10. Tail the output of "/var/logs/kube-apiserver.log" to see that it's online. It can take a few minutes after the etcd restore. If kube-apiserver quits, try restarting the kubelet service again.

11. At this point, you should be able to reach the cluster using kubectl from your own computer.


Delete any non-existing nodes. There are probably 3 non-existing master nodes.
Check the status of the "kubernetes" endpoint:

kubectl -n default get endpoints kubernetes -o=yaml

We noticed that this endpoint kept containing addresses of old (deleted) masters, even after deleting it and letting the cluster recreate it. This is a potential problem for pods interacting with the Kubernetes api. If this command shows ip addresses which do not belong to current masters, there's some more cleanup to do.
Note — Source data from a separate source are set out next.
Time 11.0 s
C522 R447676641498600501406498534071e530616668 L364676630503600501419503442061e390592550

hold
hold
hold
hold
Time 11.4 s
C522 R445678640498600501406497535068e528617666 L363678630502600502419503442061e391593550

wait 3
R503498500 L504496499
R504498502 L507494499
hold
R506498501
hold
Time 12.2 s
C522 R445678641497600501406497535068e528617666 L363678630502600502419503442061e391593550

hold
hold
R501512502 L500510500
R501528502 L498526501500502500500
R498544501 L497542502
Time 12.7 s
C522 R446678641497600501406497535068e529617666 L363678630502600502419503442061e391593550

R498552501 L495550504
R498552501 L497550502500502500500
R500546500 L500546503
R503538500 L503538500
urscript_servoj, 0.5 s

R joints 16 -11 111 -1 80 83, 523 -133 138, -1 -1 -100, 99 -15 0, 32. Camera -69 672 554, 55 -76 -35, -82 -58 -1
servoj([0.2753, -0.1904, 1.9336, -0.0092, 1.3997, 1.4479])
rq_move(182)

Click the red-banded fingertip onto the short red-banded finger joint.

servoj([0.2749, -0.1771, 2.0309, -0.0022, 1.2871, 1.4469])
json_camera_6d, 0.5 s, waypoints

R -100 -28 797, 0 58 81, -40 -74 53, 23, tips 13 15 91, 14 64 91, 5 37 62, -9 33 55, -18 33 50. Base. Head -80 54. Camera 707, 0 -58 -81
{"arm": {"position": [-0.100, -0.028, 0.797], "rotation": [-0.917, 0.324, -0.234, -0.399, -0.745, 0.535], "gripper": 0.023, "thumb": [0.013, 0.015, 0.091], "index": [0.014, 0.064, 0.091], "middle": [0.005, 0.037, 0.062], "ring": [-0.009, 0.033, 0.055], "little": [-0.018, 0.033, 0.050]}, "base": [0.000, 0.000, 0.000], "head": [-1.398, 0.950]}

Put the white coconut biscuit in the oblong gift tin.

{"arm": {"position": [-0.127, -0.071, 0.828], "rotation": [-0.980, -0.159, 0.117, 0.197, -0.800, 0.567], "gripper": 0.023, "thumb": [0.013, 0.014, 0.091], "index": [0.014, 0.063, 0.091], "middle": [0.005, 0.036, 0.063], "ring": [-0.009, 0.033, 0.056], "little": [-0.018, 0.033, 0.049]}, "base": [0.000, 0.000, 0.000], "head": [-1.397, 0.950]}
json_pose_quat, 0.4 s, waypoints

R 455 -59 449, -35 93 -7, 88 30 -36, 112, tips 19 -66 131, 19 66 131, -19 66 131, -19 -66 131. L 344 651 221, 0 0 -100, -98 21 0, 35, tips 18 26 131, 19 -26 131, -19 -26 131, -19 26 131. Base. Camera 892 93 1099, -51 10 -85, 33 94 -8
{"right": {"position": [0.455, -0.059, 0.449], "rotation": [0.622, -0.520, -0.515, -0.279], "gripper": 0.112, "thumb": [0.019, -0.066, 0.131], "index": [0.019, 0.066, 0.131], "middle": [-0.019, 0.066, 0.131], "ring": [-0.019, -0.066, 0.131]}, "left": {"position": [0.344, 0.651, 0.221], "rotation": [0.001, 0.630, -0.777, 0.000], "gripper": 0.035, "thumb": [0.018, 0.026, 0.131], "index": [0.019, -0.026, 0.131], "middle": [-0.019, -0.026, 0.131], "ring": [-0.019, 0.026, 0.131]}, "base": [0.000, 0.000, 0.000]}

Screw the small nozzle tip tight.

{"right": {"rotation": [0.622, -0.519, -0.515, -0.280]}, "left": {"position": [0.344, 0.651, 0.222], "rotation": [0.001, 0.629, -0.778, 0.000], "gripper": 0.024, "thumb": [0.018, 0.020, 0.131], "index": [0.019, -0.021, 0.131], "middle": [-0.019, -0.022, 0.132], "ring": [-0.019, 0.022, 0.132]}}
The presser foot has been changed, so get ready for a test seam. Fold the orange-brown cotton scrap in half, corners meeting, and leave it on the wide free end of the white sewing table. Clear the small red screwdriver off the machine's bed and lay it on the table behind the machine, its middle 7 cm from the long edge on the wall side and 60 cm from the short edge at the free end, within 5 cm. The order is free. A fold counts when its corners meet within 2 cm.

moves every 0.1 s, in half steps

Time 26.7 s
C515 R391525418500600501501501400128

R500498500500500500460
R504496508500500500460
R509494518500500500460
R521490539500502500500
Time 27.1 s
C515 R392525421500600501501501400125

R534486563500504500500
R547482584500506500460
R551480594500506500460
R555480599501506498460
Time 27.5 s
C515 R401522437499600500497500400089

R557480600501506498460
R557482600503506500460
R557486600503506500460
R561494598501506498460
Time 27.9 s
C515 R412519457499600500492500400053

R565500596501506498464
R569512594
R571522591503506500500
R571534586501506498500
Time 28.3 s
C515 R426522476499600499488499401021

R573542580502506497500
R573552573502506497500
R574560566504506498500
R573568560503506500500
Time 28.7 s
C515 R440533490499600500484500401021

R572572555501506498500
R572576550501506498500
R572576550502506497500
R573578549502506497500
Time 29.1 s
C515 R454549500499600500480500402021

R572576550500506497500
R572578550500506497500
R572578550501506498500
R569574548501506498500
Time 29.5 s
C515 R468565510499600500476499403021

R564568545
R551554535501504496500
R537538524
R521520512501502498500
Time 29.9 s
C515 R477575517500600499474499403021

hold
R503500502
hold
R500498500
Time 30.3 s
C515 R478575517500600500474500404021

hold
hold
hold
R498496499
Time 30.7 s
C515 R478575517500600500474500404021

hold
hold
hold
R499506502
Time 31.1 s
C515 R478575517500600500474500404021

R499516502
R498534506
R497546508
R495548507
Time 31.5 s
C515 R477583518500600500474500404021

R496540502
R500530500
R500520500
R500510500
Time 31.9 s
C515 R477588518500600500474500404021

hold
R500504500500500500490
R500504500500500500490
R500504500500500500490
Exec into a pod running the `etcd-main` cluster (which one doesn't matter):

kubectl -n kube-system get pods | grep etcd-manager-main

Run this command to get the "master lease" list from etcd:

#Adjust the etcd path as necessary
ETCDCTL_API=3 /opt/etcd-v3.2.24-linux-amd64/etcdctl \
--key /rootfs/etc/kubernetes/pki/kube-apiserver/etcd-client.key \
--cert /rootfs/etc/kubernetes/pki/kube-apiserver/etcd-client.crt \
--cacert /rootfs/etc/kubernetes/pki/kube-apiserver/etcd-ca.crt \
--endpoints= get --prefix /registry/masterleases/

The output from this command _should_ match your master list. If it doesn't, remove the redundant entries, for example like this:

ETCDCTL_API=3 /opt/etcd-v3.2.24-linux-amd64/etcdctl \
--key /rootfs/etc/kubernetes/pki/kube-apiserver/etcd-client.key \
--cert /rootfs/etc/kubernetes/pki/kube-apiserver/etcd-client.crt \
--cacert /rootfs/etc/kubernetes/pki/kube-apiserver/etcd-ca.crt \
--endpoints= del /registry/masterleases/

After that's done, retry the `kubectl -n default get endpoints kubernetes -o=yaml` command. It should now list only ip addresses for your current master nodes.

That's it! We're using the Trafeik ingress controller, and since Traefik will hang on to its last known config in the case of apiserver issues, we actually stay online thru the entire process. Test first in non-prod!